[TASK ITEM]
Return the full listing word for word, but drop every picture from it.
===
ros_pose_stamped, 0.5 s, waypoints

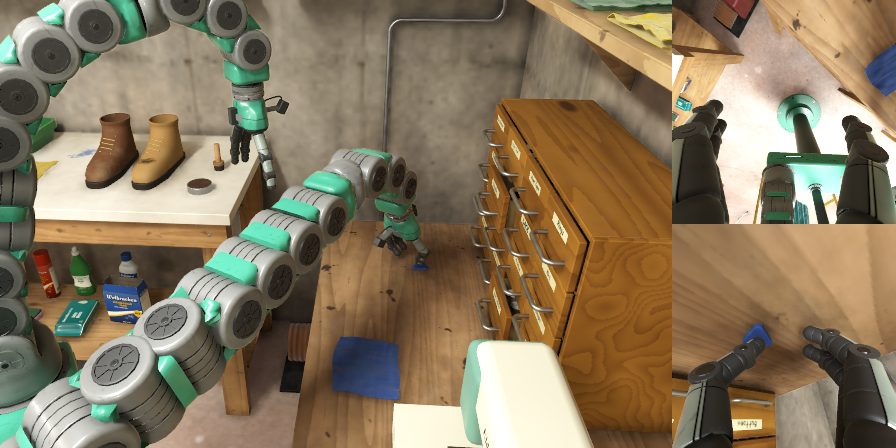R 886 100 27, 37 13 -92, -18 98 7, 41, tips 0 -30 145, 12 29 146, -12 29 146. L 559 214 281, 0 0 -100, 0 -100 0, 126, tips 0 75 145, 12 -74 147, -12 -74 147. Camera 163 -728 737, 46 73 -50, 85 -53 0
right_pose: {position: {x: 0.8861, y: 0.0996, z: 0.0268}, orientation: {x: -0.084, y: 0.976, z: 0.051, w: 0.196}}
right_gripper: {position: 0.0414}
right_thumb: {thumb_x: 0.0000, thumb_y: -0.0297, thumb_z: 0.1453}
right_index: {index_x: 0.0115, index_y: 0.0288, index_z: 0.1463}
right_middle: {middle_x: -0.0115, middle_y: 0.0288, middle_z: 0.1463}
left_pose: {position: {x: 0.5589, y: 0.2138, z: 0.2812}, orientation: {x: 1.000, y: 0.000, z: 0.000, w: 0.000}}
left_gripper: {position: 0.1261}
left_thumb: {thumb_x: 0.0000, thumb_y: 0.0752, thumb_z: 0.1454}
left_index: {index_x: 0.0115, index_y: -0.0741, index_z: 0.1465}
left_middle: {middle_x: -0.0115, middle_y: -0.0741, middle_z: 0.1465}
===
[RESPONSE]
ros_pose_stamped, 0.5 s, waypoints

R 886 100 27, 37 13 -92, -18 98 7, 41, tips 0 -30 145, 12 29 146, -12 29 146. L 559 214 281, 0 0 -100, 0 -100 0, 126, tips 0 75 145, 12 -74 147, -12 -74 147. Camera 163 -728 737, 46 73 -50, 85 -53 0
right_pose: {position: {x: 0.8861, y: 0.0996, z: 0.0268}, orientation: {x: -0.084, y: 0.976, z: 0.051, w: 0.196}}
right_gripper: {position: 0.0414}
right_thumb: {thumb_x: 0.0000, thumb_y: -0.0297, thumb_z: 0.1453}
right_index: {index_x: 0.0115, index_y: 0.0288, index_z: 0.1463}
right_middle: {middle_x: -0.0115, middle_y: 0.0288, middle_z: 0.1463}
left_pose: {position: {x: 0.5589, y: 0.2138, z: 0.2812}, orientation: {x: 1.000, y: 0.000, z: 0.000, w: 0.000}}
left_gripper: {position: 0.1261}
left_thumb: {thumb_x: 0.0000, thumb_y: 0.0752, thumb_z: 0.1454}
left_index: {index_x: 0.0115, index_y: -0.0741, index_z: 0.1465}
left_middle: {middle_x: -0.0115, middle_y: -0.0741, middle_z: 0.1465}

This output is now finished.